(Foto: Divulgação / PMDI)
Em 21 de junho de 2025, o Serviço de Atendimento Móvel de Urgência (SAMU) de Dois Irmãos completou 14 anos como pilar vital no socorro à população. Com atendimento ágil em emergências médicas, o serviço já se tornou essencial, atuando em cenários críticos que vão de residências a rodovias.
Estrutura e abrangência
A base do SAMU está estrategicamente localizada no Centro da cidade, ao lado da Emergência 24h. Com uma ambulância equipada para atendimentos 24 horas, o serviço cobre não apenas Dois Irmãos, mas também municípios vizinhos, como Morro Reuter, Ivoti (trecho da BR-116 até a Tenda do Umbu), Santa Maria do Herval (VRS 875) e estradas intermunicipais que ligam a Campo Bom, Sapiranga e Ivoti.
Atualmente, a equipe é composta por três técnicos de enfermagem (Gilberto Backes, Jardel Kunz e Samuel Peters), três condutores (Cleomar Volkweis, Delmar Pich e Paulo da Silva), e uma coordenadora de enfermagem (Soeli Maria Arnold).
Os turnos são intensos: enfermeiros atuam em escalas de 12 horas de trabalho por 24 de descanso, enquanto condutores cumprem 24 horas de serviço, seguidas de 48 horas de folga. Mensalmente, a única ambulância disponível responde de 70 a 80 emergências, conforme dados da coordenação.
Quando e como acionar o SAMU?
Ligue 192 exclusivamente em situações de risco iminente de vida, casos urgentes que precisam de atendimento imediato. Desde AVC, suspeita de infarto, até traumas graves e ferimentos profundos, o SAMU atende a todo tipo de emergência.
Uma vez discado o 192, a chamada vai para a central de regulação em Porto Alegre, onde um médico colhe dados básicos, analisa a gravidade, orienta primeiros socorros e decide o envio da ambulância. Alertados por um dispositivo interno, os socorristas enfim partem com equipamentos prontos. Em locais de difícil acesso, casos mais complexos, acidentes, vítimas presas e Parada Cardiorrespiratória (PCR), contam com o apoio dos bombeiros.
A voz da experiência
Soeli Maria Arnold, 53 anos, enfermeira há 25 e coordenadora do SAMU há dois, destaca os desafios diários. Ela gerencia escalas e a logística operacional. “As ocorrências mais comuns são acidentes de trânsito, quedas, traumas, sintomas de infarto, hipoglicemia e, principalmente no inverno, AVCs”, afirma.

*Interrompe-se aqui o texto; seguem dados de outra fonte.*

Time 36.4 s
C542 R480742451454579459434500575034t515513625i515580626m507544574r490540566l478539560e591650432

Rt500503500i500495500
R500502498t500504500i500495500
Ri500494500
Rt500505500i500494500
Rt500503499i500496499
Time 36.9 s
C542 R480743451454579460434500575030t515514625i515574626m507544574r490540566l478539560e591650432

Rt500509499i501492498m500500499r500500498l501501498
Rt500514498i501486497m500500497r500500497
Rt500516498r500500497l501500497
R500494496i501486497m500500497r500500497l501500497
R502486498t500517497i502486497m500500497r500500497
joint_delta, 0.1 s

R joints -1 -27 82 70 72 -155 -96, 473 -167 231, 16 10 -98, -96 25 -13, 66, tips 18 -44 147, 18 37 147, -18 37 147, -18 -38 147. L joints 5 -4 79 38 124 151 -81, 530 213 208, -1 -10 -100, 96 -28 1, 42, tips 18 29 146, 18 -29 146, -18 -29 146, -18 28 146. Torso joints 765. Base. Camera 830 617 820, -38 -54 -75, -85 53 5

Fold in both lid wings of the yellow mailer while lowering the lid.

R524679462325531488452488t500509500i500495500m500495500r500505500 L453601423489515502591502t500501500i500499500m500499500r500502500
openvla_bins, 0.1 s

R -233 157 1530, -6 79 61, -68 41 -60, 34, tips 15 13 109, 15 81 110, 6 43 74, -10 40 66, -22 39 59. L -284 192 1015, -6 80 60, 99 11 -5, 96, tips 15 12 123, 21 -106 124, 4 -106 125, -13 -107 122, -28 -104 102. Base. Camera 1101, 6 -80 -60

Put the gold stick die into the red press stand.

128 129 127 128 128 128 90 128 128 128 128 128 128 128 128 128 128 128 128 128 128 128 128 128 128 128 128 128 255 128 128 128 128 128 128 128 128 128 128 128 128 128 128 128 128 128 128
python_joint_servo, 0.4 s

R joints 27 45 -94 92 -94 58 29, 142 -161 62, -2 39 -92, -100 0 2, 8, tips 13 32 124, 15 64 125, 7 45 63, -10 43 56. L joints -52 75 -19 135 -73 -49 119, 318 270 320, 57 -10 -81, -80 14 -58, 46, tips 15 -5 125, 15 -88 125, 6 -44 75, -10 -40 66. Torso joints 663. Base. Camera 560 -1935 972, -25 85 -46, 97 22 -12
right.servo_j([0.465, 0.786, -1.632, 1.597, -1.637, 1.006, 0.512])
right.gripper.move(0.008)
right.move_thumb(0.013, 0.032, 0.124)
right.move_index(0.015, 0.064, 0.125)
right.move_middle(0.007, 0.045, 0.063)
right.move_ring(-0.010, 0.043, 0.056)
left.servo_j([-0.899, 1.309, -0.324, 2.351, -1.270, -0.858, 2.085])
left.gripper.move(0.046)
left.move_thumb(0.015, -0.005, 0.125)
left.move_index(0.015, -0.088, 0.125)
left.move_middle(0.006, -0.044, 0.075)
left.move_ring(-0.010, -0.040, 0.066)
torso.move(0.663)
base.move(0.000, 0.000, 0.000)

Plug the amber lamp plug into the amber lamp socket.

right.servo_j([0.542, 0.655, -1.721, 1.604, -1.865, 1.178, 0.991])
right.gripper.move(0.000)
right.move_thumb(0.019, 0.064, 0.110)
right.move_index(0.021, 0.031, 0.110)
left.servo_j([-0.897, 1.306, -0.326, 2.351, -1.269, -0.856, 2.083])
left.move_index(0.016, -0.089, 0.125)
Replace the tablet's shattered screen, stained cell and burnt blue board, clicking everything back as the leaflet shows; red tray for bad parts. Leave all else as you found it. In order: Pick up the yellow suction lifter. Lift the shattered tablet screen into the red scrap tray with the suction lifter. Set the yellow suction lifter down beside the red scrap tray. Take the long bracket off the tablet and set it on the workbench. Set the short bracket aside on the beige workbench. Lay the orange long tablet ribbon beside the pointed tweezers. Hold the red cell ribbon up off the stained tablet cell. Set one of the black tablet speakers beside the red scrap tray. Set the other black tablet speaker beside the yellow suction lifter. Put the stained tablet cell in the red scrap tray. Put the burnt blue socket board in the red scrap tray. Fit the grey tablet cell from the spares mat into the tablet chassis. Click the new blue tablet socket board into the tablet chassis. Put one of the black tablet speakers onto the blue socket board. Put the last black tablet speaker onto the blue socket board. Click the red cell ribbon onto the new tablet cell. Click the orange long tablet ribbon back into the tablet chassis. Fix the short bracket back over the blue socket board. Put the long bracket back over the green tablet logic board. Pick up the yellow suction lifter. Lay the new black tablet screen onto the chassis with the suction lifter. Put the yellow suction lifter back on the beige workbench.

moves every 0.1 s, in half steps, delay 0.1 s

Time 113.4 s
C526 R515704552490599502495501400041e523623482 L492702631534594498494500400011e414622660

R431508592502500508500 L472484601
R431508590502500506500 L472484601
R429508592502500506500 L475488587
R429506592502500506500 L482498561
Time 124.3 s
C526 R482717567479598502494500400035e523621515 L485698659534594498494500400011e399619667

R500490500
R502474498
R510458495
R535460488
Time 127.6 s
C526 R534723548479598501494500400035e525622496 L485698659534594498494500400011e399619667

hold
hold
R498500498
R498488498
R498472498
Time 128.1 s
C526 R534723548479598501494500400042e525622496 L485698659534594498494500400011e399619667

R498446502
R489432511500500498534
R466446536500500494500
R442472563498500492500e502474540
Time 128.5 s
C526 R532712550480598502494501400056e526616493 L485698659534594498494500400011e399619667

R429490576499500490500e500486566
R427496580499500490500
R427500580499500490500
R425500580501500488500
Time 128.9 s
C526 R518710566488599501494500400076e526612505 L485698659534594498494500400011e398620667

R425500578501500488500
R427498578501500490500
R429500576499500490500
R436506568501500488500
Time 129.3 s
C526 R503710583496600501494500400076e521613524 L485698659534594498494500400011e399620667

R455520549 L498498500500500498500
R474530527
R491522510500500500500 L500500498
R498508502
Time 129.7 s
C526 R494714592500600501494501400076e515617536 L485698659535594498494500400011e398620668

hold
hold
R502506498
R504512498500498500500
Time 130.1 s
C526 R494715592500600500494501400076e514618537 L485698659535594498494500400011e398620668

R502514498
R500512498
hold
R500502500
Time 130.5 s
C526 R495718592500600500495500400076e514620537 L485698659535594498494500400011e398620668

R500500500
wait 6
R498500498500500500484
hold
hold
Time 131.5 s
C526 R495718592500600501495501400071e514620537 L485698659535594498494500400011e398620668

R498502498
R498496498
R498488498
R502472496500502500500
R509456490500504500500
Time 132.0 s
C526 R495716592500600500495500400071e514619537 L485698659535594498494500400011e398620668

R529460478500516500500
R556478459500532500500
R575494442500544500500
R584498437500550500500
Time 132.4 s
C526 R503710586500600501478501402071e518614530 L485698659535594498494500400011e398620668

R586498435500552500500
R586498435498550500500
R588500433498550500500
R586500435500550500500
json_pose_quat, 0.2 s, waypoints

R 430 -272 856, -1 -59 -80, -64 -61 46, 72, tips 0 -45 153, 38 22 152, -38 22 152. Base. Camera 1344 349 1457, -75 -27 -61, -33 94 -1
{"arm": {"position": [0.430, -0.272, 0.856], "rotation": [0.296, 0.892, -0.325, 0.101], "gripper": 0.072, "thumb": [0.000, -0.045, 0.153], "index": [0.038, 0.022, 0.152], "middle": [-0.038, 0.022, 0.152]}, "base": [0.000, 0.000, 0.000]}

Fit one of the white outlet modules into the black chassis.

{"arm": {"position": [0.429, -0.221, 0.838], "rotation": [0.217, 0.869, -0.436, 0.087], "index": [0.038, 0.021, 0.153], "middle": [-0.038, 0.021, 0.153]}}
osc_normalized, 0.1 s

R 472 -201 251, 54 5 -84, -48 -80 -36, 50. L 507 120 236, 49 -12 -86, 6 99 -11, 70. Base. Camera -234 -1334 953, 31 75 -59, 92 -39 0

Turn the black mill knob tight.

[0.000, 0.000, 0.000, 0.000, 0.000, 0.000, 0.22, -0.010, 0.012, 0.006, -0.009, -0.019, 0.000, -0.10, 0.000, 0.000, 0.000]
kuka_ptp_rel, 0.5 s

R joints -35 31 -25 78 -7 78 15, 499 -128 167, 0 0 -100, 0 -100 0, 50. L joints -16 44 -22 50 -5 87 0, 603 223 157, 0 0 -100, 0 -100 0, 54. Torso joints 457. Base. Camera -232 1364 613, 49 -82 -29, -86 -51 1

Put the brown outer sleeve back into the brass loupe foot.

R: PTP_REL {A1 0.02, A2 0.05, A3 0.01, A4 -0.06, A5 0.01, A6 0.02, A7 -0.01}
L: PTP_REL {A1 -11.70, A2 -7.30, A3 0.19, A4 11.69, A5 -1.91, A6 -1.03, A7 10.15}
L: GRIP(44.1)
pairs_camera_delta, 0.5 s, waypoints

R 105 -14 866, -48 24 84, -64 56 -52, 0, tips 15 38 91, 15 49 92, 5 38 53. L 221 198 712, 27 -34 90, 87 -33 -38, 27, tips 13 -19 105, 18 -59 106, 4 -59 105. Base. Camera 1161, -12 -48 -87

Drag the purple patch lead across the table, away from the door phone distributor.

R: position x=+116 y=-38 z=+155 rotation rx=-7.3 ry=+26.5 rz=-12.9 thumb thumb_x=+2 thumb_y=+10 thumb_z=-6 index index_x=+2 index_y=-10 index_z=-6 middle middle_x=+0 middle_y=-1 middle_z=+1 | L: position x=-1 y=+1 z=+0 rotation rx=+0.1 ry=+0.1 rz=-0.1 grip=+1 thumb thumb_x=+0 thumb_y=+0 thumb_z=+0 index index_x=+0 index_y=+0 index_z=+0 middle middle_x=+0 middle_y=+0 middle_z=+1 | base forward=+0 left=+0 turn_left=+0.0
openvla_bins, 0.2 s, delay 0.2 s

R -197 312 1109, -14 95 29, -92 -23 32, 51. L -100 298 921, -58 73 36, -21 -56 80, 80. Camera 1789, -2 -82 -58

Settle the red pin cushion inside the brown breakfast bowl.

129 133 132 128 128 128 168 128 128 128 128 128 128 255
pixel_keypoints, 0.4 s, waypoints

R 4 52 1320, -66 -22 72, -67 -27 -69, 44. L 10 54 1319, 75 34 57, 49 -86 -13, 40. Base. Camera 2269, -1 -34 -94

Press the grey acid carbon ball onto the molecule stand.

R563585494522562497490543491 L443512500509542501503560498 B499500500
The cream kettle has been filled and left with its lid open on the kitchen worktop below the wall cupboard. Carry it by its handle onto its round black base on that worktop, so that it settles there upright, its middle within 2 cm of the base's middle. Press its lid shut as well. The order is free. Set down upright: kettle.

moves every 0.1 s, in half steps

A equipe conta com profissionais treinados constantemente com cursos de atendimento pré-hospitalar e suporte básico de vida. “O importante é ter os equipamentos prontos e checar os sinais vitais. O resto sempre vai depender do caso”, ressalta.
A enfermeira reforça as orientações à população ao ligar para o SAMU: continuar na linha com o médico e responder a todas as perguntas corretamente é essencial para a análise do caso. “O mais importante é manter a calma e não desligar”, aconselha.
Nos 14 anos de atuação, o SAMU consolidou-se entre o desespero e o cuidado. Sua eficiência depende não apenas da dedicação de profissionais como Soeli e sua equipe, mas também do uso consciente pela comunidade. Ligar para o 192 só em emergências reais garante que o socorro chegue a quem mais precisa. Em um serviço onde minutos definem destinos, cada chamado responsável é um ato de cidadania.